Apache Hadoop is an industry standard for scalable analytical data processing. Many data analysis applications have been implemented as Hadoop MapReduce jobs and run in clusters around the world. Apache Flink can be an alternative to MapReduce and improves it in many dimensions. Among other features, Flink provides much better performance and offers APIs in Java and Scala, which are very easy to use. Similar to Hadoop, Flink’s APIs provide interfaces for Mapper and Reducer functions, as well as Input- and OutputFormats along with many more operators. While being conceptually equivalent, Hadoop’s MapReduce and Flink’s interfaces for these functions are unfortunately not source compatible.

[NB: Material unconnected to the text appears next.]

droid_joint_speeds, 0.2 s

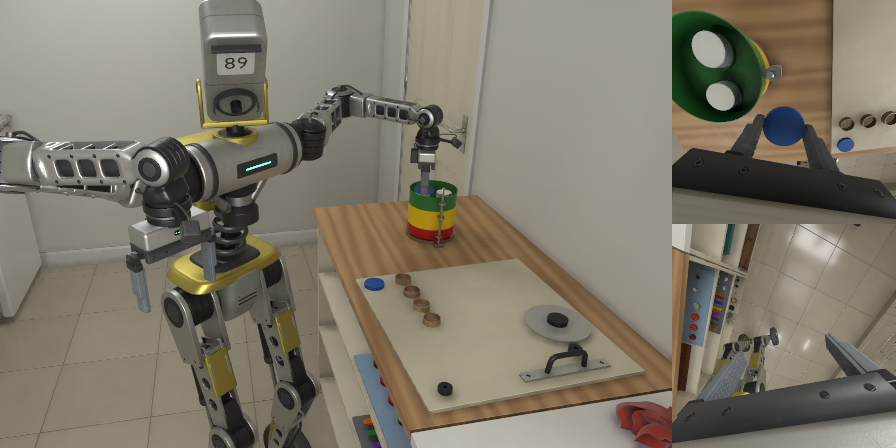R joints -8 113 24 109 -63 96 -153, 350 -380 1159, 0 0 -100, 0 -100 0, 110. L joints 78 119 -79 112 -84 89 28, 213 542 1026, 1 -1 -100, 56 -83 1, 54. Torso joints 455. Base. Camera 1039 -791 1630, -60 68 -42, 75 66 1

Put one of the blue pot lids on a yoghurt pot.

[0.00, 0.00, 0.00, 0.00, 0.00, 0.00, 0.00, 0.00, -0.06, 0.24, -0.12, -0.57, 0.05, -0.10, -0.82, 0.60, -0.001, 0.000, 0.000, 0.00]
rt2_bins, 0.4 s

Flink’s Hadoop Compatibility Package

To close this gap, Flink provides a Hadoop Compatibility package to wrap functions implemented against Hadoop’s MapReduce interfaces and embed them in Flink programs. This package was developed as part of a Google Summer of Code 2014 project.

With the Hadoop Compatibility package, you can reuse all your Hadoop

  • InputFormats (mapred and mapreduce APIs)
  • OutputFormats (mapred and mapreduce APIs)
  • Mappers (mapred API)
  • Reducers (mapred API)

in Flink programs without changing a line of code. Moreover, Flink also natively supports all Hadoop data types (Writables and WritableComparable).

The following code snippet shows a simple Flink WordCount program that solely uses Hadoop data types, InputFormat, OutputFormat, Mapper, and Reducer functions.

// Definition of Hadoop Mapper function
public class Tokenizer implements Mapper<LongWritable, Text, Text, LongWritable> { ... }
// Definition of Hadoop Reducer function
public class Counter implements Reducer<Text, LongWritable, Text, LongWritable> { ... } public static void main(String[] args) {
final String inputPath = args[0];
final String outputPath = args[1]; final ExecutionEnvironment env = ExecutionEnvironment.getExecutionEnvironment(); // Setup Hadoop’s TextInputFormat
HadoopInputFormat<LongWritable, Text> hadoopInputFormat =
new HadoopInputFormat<LongWritable, Text>(
new TextInputFormat(), LongWritable.class, Text.class, new JobConf());
TextInputFormat.addInputPath(hadoopInputFormat.getJobConf(), new Path(inputPath)); // Read a DataSet with the Hadoop InputFormat
DataSet<Tuple2<LongWritable, Text>> text = env.createInput(hadoopInputFormat);
DataSet<Tuple2<Text, LongWritable>> words = text
// Wrap Tokenizer Mapper function
.flatMap(new HadoopMapFunction<LongWritable, Text, Text, LongWritable>(new Tokenizer()))
.groupBy(0)
// Wrap Counter Reducer function (used as Reducer and Combiner)
.reduceGroup(new HadoopReduceCombineFunction<Text, LongWritable, Text, LongWritable>(
new Counter(), new Counter())); // Setup Hadoop’s TextOutputFormat
HadoopOutputFormat<Text, LongWritable> hadoopOutputFormat =
new HadoopOutputFormat<Text, LongWritable>(
new TextOutputFormat<Text, LongWritable>(), new JobConf());
hadoopOutputFormat.getJobConf().set("mapred.textoutputformat.separator", " ");
TextOutputFormat.setOutputPath(hadoopOutputFormat.getJobConf(), new Path(outputPath)); // Output & Execute
words.output(hadoopOutputFormat);
env.execute("Hadoop Compat WordCount");
}
 

As you can see, Flink represents Hadoop key-value pairs as Tuple2<key, value> tuples. Note, that the program uses Flink’s groupBy() transformation to group data on the key field (field 0 of the Tuple2<key, value>) before it is given to the Reducer function. At the moment, the compatibility package does not evaluate custom Hadoop partitioners, sorting comparators, or grouping comparators.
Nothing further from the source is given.